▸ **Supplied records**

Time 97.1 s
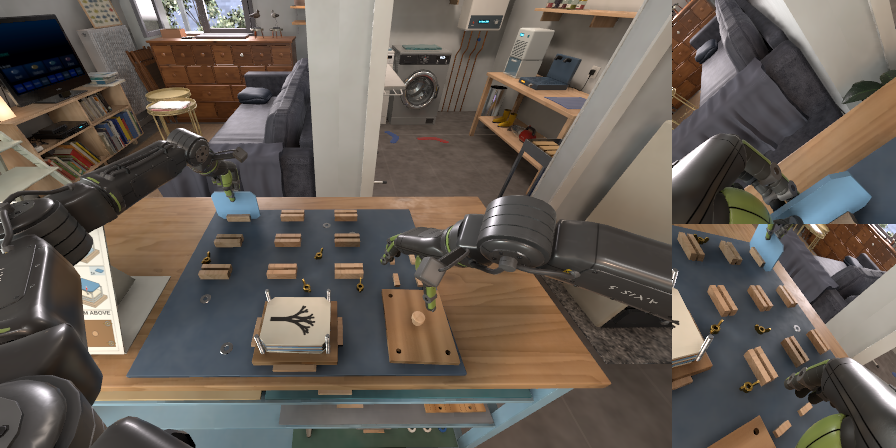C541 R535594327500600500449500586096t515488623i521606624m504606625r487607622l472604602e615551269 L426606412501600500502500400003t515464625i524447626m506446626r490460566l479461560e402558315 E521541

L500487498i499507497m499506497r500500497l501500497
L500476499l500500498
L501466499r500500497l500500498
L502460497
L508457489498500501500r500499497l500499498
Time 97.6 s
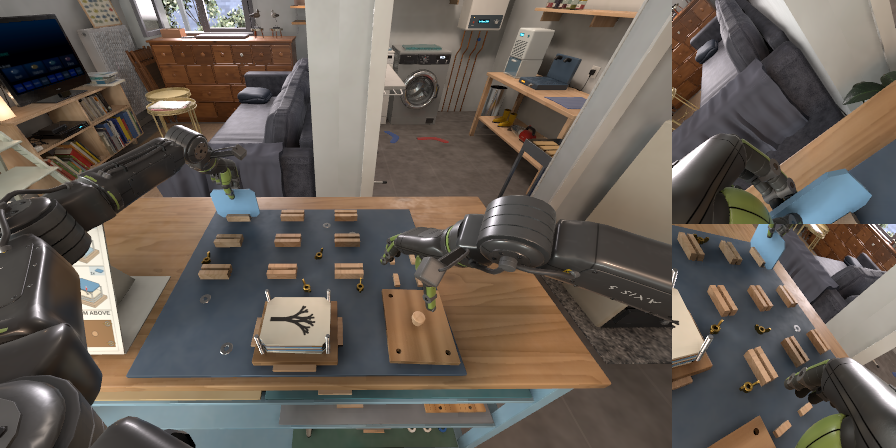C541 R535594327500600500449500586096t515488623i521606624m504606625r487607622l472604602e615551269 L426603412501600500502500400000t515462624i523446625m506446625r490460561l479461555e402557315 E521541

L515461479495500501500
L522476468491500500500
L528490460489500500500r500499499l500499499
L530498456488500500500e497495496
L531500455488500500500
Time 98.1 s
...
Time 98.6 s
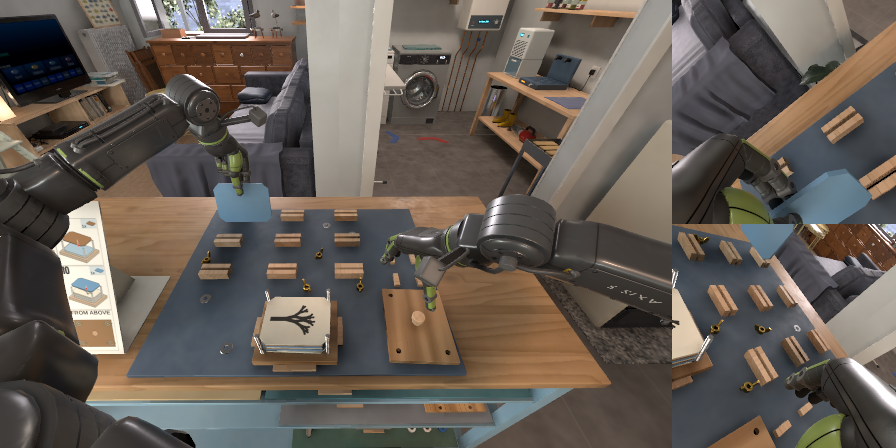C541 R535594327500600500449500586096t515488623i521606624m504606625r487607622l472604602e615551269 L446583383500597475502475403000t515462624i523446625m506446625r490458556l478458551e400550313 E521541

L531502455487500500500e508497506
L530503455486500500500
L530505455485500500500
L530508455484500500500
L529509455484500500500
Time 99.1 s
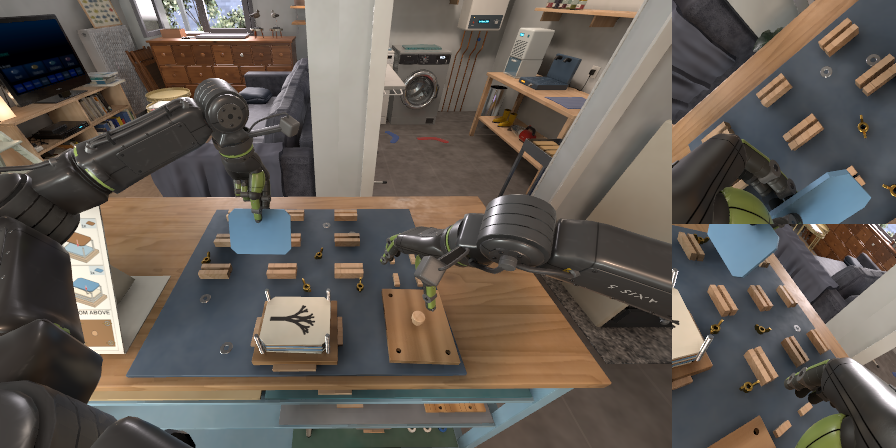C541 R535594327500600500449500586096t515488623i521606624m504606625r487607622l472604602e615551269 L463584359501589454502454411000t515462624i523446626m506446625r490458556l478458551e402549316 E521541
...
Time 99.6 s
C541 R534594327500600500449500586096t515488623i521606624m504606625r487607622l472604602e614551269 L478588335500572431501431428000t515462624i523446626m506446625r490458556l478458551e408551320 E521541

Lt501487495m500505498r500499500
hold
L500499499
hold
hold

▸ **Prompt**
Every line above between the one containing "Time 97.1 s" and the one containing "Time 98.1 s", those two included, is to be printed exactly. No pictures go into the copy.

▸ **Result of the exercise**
Time 97.1 s
C541 R535594327500600500449500586096t515488623i521606624m504606625r487607622l472604602e615551269 L426606412501600500502500400003t515464625i524447626m506446626r490460566l479461560e402558315 E521541

L500487498i499507497m499506497r500500497l501500497
L500476499l500500498
L501466499r500500497l500500498
L502460497
L508457489498500501500r500499497l500499498
Time 97.6 s
C541 R535594327500600500449500586096t515488623i521606624m504606625r487607622l472604602e615551269 L426603412501600500502500400000t515462624i523446625m506446625r490460561l479461555e402557315 E521541

L515461479495500501500
L522476468491500500500
L528490460489500500500r500499499l500499499
L530498456488500500500e497495496
L531500455488500500500
Time 98.1 s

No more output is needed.